Despite KPMG’s strong revenue growth, profits before tax dropped to £364m, which the firm put down to a 17% increase in staff costs. KPMG said the increase was a result of retaining talent to support market demands, alongside the hiring 2,573 new people. 

The increase in staff costs is being felt across the Big Four firms, with PwC recently revealing plans to offer voluntary redundancy for 500 to 600 people, and KPMG even froze pay for around 12,000 employees.

As of October 2023, KPMG has 833 equity and salaried partners and 17,239 employees.

The increase in revenues has been attributed in part to demand from clients on tax transformation and the use of generative AI from the tax and legal side of the business, and the expansion of reporting requirements led to further growth in the audit practice. 
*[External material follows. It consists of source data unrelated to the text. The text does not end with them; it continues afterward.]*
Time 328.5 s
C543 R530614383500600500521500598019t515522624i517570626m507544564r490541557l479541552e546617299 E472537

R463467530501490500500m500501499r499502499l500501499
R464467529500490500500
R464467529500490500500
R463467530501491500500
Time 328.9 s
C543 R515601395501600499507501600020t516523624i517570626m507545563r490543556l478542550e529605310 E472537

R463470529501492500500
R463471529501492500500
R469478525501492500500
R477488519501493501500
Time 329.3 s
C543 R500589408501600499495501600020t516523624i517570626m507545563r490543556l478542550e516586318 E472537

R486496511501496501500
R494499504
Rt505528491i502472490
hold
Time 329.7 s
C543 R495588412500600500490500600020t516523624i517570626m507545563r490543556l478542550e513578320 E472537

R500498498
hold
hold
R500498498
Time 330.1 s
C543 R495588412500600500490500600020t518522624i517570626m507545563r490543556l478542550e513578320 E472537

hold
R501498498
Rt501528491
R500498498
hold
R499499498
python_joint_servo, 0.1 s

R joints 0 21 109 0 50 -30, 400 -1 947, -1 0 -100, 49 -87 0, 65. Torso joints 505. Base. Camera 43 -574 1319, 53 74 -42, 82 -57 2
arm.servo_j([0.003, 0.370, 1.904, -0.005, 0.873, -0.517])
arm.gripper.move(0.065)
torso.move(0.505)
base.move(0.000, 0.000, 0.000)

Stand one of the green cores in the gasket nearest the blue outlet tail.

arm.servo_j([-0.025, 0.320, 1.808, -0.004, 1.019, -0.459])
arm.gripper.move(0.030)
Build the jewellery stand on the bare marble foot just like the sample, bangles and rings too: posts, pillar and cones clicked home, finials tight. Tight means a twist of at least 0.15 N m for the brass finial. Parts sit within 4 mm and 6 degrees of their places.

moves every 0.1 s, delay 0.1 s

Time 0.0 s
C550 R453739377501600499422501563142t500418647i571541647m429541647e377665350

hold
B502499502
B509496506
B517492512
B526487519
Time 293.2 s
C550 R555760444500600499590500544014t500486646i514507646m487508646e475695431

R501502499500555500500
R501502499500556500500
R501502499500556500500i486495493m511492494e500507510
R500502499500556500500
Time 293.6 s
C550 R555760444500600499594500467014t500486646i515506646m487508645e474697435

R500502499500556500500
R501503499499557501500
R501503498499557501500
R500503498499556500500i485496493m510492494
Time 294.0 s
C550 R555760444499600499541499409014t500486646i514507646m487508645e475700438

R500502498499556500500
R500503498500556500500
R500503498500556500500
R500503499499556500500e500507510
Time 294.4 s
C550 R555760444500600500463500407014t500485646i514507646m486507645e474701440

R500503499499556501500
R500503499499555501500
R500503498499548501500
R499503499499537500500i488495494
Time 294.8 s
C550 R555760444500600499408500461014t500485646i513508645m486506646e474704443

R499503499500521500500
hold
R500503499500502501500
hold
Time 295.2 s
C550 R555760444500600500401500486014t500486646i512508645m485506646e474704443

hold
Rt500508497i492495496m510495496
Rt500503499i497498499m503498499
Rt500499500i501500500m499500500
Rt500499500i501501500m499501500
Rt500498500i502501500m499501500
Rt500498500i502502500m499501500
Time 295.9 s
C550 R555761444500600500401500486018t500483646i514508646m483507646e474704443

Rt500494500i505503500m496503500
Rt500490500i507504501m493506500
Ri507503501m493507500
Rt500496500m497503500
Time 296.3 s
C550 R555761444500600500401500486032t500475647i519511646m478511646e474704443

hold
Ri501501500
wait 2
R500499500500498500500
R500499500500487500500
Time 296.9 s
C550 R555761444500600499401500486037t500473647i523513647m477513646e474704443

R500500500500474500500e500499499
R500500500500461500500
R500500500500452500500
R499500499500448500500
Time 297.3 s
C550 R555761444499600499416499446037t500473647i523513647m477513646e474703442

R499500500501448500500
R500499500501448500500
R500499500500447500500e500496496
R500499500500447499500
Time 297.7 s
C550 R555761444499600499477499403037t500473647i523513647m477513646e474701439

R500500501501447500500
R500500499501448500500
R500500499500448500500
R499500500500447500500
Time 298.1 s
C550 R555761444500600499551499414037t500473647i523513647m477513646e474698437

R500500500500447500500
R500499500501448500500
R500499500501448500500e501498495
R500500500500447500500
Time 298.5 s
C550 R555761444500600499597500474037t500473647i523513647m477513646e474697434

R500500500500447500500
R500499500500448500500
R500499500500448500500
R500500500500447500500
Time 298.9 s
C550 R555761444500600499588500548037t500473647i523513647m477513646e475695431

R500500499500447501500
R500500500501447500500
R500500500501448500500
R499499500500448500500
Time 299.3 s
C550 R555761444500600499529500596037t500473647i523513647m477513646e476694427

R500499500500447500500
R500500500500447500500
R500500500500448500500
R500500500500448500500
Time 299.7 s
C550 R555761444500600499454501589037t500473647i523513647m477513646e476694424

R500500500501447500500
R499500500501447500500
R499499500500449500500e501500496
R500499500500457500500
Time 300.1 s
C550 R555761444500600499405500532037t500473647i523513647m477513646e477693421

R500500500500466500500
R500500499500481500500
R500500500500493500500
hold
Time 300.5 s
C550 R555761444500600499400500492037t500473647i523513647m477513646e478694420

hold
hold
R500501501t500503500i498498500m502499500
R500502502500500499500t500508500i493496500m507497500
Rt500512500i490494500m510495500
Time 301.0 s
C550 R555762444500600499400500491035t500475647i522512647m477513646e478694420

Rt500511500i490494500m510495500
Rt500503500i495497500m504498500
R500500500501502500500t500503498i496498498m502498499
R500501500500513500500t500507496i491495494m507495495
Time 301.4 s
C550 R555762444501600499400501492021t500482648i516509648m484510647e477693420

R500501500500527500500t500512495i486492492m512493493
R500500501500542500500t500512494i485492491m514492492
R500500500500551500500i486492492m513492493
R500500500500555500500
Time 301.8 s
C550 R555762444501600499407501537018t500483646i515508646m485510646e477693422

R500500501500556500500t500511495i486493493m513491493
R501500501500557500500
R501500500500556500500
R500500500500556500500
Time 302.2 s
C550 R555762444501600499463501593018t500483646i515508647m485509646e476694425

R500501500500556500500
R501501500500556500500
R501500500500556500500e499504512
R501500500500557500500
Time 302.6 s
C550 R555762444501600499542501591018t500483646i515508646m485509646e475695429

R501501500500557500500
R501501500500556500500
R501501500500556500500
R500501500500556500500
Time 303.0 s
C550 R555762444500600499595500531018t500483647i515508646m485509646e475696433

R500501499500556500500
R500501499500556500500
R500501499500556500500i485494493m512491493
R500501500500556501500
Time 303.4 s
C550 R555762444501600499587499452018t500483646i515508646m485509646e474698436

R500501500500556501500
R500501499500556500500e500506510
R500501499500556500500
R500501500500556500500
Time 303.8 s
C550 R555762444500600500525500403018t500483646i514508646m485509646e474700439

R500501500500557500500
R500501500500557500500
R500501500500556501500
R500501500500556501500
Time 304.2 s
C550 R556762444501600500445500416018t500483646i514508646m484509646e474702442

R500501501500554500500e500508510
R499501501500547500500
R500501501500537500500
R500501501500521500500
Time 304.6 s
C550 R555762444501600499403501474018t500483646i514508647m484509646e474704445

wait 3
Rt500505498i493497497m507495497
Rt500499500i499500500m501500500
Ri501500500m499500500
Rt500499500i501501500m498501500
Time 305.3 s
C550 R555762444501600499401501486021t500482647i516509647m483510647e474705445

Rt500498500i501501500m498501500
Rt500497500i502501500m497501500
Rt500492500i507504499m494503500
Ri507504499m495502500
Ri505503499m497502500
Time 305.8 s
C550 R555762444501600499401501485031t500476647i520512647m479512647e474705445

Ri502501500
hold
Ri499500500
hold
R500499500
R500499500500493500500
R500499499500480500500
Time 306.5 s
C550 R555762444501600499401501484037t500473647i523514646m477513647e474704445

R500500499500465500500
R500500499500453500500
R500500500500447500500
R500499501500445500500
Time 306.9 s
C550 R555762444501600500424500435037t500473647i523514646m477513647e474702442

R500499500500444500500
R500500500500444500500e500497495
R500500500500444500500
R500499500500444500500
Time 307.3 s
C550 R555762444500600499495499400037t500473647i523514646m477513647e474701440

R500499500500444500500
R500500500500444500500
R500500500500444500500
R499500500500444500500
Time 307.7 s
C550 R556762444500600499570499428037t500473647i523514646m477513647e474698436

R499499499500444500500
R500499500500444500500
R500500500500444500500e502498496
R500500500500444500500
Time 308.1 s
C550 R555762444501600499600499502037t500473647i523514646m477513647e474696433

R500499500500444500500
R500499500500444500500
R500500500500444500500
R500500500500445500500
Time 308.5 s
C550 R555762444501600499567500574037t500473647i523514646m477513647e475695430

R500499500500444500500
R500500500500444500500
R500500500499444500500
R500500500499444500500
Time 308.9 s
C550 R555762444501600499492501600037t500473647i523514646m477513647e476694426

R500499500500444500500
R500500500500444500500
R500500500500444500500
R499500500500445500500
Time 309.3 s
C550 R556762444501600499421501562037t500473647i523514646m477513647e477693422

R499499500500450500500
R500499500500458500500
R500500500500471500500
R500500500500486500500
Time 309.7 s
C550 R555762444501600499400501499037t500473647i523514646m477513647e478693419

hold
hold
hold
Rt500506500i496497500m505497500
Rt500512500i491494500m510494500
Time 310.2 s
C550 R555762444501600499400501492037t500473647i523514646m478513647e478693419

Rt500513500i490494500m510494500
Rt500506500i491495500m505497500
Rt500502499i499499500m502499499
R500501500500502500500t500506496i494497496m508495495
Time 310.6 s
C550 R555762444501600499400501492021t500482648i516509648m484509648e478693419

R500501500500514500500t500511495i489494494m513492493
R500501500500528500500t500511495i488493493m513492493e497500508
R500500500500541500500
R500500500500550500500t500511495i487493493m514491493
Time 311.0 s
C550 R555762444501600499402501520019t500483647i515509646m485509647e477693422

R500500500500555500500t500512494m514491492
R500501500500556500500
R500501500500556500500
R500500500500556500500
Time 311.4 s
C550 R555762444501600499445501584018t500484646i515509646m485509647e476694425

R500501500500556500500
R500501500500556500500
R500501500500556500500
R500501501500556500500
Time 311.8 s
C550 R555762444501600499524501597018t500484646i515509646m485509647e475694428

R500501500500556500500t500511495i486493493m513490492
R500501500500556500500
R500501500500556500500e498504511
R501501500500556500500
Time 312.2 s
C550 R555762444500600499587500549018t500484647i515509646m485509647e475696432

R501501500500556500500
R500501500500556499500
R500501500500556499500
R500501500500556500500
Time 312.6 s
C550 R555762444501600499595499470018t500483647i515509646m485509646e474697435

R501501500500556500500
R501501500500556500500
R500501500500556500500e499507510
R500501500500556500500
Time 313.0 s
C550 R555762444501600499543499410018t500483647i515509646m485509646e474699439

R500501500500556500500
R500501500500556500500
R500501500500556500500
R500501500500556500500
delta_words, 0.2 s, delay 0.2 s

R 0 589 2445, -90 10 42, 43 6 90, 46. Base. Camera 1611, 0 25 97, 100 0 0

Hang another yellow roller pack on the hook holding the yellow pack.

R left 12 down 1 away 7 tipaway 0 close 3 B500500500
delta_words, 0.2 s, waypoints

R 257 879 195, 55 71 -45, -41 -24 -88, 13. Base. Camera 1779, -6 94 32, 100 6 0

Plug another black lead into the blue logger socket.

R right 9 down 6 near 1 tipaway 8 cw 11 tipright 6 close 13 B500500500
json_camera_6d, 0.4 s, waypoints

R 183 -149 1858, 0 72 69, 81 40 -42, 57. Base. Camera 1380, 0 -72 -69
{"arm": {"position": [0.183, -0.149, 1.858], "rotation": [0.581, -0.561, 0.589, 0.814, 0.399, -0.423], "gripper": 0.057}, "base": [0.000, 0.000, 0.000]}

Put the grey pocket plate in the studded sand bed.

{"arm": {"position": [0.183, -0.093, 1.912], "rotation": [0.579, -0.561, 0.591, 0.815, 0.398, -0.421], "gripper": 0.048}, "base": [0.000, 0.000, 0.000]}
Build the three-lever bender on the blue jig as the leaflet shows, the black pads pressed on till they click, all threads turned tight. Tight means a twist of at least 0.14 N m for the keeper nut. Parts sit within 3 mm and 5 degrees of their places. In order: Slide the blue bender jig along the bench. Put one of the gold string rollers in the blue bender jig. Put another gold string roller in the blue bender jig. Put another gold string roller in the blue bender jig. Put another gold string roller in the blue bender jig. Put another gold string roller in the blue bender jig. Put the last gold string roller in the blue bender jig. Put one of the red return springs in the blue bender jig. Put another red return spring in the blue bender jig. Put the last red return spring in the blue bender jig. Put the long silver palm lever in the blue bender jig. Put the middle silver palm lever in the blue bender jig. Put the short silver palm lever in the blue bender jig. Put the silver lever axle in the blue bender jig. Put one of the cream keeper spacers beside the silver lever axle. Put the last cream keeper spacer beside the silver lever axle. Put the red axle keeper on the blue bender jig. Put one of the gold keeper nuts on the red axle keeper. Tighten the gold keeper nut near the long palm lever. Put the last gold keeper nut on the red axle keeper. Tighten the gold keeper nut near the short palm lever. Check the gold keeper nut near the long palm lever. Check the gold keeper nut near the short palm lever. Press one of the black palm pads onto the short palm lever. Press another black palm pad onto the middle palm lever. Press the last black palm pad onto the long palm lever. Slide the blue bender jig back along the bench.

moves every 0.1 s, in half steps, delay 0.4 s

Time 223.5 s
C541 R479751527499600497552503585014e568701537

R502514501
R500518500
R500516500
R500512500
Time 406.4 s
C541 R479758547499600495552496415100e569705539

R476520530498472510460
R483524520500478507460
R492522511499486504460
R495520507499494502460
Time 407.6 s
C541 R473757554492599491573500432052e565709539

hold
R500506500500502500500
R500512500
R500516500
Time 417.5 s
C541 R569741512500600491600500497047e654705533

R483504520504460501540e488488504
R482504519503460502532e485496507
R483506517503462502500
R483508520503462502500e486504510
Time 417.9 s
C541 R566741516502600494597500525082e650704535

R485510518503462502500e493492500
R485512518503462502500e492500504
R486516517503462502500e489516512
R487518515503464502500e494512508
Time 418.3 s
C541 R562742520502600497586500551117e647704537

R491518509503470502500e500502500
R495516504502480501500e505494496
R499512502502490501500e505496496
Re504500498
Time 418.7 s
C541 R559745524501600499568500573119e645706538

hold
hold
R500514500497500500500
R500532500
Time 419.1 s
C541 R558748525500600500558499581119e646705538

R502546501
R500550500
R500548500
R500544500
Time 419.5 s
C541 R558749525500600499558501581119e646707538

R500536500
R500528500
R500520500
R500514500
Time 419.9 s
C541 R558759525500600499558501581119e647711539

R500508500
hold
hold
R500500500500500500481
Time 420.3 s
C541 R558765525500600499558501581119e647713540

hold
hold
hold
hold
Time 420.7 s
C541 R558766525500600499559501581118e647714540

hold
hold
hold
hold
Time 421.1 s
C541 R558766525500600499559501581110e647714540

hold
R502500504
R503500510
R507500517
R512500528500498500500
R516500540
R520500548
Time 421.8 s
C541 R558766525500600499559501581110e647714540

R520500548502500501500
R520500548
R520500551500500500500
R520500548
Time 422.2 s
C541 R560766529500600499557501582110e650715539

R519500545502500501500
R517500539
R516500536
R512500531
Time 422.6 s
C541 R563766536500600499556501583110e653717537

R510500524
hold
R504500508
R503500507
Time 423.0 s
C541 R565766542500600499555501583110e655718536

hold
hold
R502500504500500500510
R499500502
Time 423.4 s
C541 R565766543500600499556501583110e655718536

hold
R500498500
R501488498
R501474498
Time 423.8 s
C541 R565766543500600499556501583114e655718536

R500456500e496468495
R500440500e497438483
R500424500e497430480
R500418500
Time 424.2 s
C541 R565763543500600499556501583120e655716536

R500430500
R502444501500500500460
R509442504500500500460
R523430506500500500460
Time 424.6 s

Due to the rapid rise in generative AI, KPMG highlighted its investment in this technology in the annual report. This includes partnering with Microsoft to give colleagues access to Microsoft 365 Copilot, and piloting Azure OpenAI technologies in the UK for audit, tax and advisory clients. 

Jonathan Holt, chief executive and senior partner of KPMG in the UK, said: “Our people have worked exceptionally hard to deliver strong revenue growth against a challenging economic backdrop. Digitisation and emerging technologies are at the forefront of our clients’ minds, and we have the expertise to meet demand and help them gain a competitive edge. 

“I am confident that our long-term strategy is delivering and putting the right foundations in place to transform the business for future, sustainable growth.”